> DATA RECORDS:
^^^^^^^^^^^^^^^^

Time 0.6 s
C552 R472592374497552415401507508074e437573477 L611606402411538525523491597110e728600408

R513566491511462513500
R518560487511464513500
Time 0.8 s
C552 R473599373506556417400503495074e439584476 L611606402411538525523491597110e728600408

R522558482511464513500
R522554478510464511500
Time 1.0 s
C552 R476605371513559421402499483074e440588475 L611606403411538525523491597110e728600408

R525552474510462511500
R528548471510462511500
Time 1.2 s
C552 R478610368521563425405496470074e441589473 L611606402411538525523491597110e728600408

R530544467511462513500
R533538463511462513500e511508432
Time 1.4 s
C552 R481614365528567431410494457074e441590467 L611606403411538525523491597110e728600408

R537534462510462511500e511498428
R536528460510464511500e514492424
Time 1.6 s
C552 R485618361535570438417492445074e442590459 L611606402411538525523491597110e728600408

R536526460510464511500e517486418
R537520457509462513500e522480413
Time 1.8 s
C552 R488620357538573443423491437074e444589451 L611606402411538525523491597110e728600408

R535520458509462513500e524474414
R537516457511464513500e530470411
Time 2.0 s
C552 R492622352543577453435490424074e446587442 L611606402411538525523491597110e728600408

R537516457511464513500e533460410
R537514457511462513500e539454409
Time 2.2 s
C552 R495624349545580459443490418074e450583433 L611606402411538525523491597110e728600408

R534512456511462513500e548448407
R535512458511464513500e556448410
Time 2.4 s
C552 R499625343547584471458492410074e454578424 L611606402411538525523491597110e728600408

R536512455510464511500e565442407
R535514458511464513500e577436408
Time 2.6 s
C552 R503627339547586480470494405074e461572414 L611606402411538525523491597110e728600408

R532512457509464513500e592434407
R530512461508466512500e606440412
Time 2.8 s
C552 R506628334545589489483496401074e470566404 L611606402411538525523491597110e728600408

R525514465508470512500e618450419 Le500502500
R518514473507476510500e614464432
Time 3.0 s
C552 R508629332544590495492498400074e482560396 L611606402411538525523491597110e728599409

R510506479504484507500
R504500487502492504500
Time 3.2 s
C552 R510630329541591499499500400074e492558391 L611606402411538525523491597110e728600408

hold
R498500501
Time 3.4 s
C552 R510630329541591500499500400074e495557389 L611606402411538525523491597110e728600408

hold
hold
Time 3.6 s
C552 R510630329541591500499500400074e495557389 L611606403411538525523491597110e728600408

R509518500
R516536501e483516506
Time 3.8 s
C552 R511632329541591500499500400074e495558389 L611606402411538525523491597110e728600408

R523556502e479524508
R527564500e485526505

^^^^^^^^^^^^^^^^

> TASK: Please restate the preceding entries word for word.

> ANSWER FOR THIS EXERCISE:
Time 0.6 s
C552 R472592374497552415401507508074e437573477 L611606402411538525523491597110e728600408

R513566491511462513500
R518560487511464513500
Time 0.8 s
C552 R473599373506556417400503495074e439584476 L611606402411538525523491597110e728600408

R522558482511464513500
R522554478510464511500
Time 1.0 s
C552 R476605371513559421402499483074e440588475 L611606403411538525523491597110e728600408

R525552474510462511500
R528548471510462511500
Time 1.2 s
C552 R478610368521563425405496470074e441589473 L611606402411538525523491597110e728600408

R530544467511462513500
R533538463511462513500e511508432
Time 1.4 s
C552 R481614365528567431410494457074e441590467 L611606403411538525523491597110e728600408

R537534462510462511500e511498428
R536528460510464511500e514492424
Time 1.6 s
C552 R485618361535570438417492445074e442590459 L611606402411538525523491597110e728600408

R536526460510464511500e517486418
R537520457509462513500e522480413
Time 1.8 s
C552 R488620357538573443423491437074e444589451 L611606402411538525523491597110e728600408

R535520458509462513500e524474414
R537516457511464513500e530470411
Time 2.0 s
C552 R492622352543577453435490424074e446587442 L611606402411538525523491597110e728600408

R537516457511464513500e533460410
R537514457511462513500e539454409
Time 2.2 s
C552 R495624349545580459443490418074e450583433 L611606402411538525523491597110e728600408

R534512456511462513500e548448407
R535512458511464513500e556448410
Time 2.4 s
C552 R499625343547584471458492410074e454578424 L611606402411538525523491597110e728600408

R536512455510464511500e565442407
R535514458511464513500e577436408
Time 2.6 s
C552 R503627339547586480470494405074e461572414 L611606402411538525523491597110e728600408

R532512457509464513500e592434407
R530512461508466512500e606440412
Time 2.8 s
C552 R506628334545589489483496401074e470566404 L611606402411538525523491597110e728600408

R525514465508470512500e618450419 Le500502500
R518514473507476510500e614464432
Time 3.0 s
C552 R508629332544590495492498400074e482560396 L611606402411538525523491597110e728599409

R510506479504484507500
R504500487502492504500
Time 3.2 s
C552 R510630329541591499499500400074e492558391 L611606402411538525523491597110e728600408

hold
R498500501
Time 3.4 s
C552 R510630329541591500499500400074e495557389 L611606402411538525523491597110e728600408

hold
hold
Time 3.6 s
C552 R510630329541591500499500400074e495557389 L611606403411538525523491597110e728600408

R509518500
R516536501e483516506
Time 3.8 s
C552 R511632329541591500499500400074e495558389 L611606402411538525523491597110e728600408

R523556502e479524508
R527564500e485526505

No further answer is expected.